Mas a sedução dos anúncios, de certo modo, estendia-se a todos os que tivessem acesso a eles. Os novos produtos do “milagre econômico” nacional eram lançados à sanha dos olhares, como registra a canção: “Sigo o anúncio e vejo/ Em forma de desejo o sabonete/ Em forma de sorvete acordo e durmo/ Na televisão”. De fato, o novo padrão de consumo era apresentado a uma população cujo padrão de vida era marcadamente “indiano” com algumas manchas de padrão “belga” (daí a expressão “Belíndia”, cunhada pelo economista Edmar Bacha para descrever o panorama socioeconômico brasileiro). As telenovelas, os programas de auditório, a indústria fonográfica, as revistas ilustradas, todo o sistema midiático, compunham a atmosfera modernizante plasmada magicamente nos anúncios: “Creme dental, saúde, vivo num sorriso o paraíso/ Quase que jogado, impulsionado no comercial”.
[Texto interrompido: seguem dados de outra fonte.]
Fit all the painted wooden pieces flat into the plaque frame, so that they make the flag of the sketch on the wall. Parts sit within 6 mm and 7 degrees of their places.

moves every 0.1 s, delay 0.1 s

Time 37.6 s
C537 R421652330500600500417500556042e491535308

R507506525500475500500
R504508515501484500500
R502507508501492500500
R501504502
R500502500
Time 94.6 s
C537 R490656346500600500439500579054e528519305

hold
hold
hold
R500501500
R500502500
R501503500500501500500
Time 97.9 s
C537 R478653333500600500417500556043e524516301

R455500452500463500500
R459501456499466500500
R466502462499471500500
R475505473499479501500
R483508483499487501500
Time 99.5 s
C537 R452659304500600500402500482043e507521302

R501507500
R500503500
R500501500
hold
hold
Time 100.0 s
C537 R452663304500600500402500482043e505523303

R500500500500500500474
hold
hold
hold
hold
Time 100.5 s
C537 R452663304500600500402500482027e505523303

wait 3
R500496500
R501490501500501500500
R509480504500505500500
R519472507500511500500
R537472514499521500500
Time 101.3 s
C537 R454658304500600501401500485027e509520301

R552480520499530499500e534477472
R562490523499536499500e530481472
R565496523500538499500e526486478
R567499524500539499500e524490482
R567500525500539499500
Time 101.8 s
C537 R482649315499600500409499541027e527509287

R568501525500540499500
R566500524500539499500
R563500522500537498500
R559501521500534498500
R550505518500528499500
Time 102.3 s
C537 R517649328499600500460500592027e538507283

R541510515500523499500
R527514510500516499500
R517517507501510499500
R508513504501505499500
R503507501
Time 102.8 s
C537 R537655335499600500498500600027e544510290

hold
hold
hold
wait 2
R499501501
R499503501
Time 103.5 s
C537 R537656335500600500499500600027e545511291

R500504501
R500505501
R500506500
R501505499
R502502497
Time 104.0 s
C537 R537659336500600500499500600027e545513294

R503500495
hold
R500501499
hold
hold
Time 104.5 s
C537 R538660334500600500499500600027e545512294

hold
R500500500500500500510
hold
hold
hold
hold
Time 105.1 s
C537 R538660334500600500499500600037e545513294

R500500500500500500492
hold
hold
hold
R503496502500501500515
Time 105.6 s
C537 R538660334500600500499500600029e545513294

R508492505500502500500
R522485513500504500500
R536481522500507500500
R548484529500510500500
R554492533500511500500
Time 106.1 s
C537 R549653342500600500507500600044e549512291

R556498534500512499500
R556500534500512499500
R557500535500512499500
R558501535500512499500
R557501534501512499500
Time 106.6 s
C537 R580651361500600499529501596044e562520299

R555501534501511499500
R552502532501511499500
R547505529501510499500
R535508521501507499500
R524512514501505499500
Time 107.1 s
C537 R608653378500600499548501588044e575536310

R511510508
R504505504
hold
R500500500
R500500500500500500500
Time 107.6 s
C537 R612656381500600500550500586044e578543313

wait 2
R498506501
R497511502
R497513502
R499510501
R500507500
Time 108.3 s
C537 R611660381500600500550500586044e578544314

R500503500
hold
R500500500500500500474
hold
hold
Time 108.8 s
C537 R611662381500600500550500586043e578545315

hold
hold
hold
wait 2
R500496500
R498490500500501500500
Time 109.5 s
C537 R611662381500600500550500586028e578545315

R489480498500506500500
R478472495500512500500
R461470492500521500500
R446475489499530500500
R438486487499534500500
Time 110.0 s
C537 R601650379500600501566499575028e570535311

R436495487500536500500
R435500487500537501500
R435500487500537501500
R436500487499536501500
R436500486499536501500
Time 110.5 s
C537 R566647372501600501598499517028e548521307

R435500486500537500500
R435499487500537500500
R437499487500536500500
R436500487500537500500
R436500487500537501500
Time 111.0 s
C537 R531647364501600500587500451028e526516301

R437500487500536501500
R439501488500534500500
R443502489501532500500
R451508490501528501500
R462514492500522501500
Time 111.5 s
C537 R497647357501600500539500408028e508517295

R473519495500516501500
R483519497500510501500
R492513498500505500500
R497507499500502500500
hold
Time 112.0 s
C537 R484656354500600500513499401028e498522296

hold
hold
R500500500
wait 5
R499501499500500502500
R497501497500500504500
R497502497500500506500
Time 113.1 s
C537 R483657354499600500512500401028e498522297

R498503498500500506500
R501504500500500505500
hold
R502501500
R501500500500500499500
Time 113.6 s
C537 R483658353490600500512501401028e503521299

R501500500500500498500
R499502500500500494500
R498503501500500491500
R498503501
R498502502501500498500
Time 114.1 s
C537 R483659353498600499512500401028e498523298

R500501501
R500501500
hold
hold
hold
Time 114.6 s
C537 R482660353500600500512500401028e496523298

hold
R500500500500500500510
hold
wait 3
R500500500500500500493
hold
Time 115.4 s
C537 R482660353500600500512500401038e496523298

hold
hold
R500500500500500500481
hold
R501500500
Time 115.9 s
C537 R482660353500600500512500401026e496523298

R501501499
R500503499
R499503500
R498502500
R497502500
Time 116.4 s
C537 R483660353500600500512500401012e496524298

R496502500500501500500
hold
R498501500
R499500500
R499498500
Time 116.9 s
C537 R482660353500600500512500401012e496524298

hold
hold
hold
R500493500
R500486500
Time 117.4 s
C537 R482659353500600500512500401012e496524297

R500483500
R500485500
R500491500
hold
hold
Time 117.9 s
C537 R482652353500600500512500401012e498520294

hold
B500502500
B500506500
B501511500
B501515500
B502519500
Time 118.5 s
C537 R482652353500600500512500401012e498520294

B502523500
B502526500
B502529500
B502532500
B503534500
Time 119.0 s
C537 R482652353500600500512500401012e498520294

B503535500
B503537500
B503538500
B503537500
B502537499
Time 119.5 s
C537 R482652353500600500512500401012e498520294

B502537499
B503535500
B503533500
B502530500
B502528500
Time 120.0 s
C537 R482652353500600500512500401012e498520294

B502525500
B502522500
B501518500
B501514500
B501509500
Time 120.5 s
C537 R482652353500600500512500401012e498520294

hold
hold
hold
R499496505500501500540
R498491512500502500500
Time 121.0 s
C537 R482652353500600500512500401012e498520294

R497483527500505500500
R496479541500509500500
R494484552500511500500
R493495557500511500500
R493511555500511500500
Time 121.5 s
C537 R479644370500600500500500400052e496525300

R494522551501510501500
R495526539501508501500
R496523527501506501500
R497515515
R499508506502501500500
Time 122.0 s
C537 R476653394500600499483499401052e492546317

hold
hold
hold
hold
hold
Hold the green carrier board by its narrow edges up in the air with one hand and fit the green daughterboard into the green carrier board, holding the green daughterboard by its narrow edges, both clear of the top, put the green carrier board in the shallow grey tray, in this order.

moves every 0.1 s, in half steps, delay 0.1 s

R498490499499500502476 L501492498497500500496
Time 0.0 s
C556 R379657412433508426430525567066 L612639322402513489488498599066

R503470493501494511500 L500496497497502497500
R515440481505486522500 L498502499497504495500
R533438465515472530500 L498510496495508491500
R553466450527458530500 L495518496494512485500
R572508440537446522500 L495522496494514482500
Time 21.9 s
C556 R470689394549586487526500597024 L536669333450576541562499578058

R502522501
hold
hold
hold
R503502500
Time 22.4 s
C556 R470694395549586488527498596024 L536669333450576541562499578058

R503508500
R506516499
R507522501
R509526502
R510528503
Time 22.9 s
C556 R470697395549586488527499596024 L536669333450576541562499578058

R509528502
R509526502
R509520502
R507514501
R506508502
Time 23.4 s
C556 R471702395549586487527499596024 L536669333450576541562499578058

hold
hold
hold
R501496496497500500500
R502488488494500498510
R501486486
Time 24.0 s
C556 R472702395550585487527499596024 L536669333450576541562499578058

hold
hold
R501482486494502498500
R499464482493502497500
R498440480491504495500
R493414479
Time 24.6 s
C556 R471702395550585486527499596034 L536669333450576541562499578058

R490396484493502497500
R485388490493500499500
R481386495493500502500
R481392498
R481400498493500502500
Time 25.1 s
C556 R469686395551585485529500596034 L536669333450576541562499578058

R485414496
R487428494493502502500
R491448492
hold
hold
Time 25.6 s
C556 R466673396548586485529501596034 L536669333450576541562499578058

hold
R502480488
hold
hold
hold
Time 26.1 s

Os personagens midiáticos associados ao mundo do consumo – os “olimpianos”, na denominação usada pelo sociólogo Edgar Morin, que atualmente são chamados pela mídia de “celebridades” – emprestavam credibilidade aos anúncios. São elementos importantes na construção da relação entre o consumidor e os produtos, mesmo que os anúncios sejam “vividos” de modo ambíguo, percebidos simultaneamente como sedutores e constrangedores (“Só tomava chá/ quase que forçado vou tomar café/ Ligo o aparelho, vejo o Rei Pelé/ Vamos então repetir o gol”).

E no mundo mágico dos anúncios, onde tudo está ligado a tudo, onde tudo se mistura, onde a lógica é diversa daquela que orienta o mundo desencantado da vida cotidiana de ampla parcela de indivíduos nas sociedades modernas, o telespectador vive as várias dimensões da esfera midiática. Os relatos jornalísticos, os produtos de consumo, os anúncios e as pesquisas de mercado formam o cenário por onde vaga o desejo do consumidor. Desejo que nunca encontrará seu verdadeiro objeto, como advogam vários críticos. O mundo concreto e o sonho midiático se interpenetram, e o consumidor alucina (“E na rua sou mais um cosmonauta patrocinador/ Chego atrasado, perco o meu amor/ Mais um anúncio sensacional/ Ponho um aditivo dentro da panela, a gasolina/ Passo na janela, na cozinha tem mais um fogão/ Tocam a campainha, mais uma pesquisa e eu respondo/ Que enlouquecendo já sou fã do comercial”).

Desse modo, um produto da mídia (a canção popular) refletia sobre as implicações de todo o sistema sobre os comportamentos propostos pela nova ordem do consumo que se instalava. A comunicação midiática começava a se espraiar definitivamente no cotidiano brasileiro.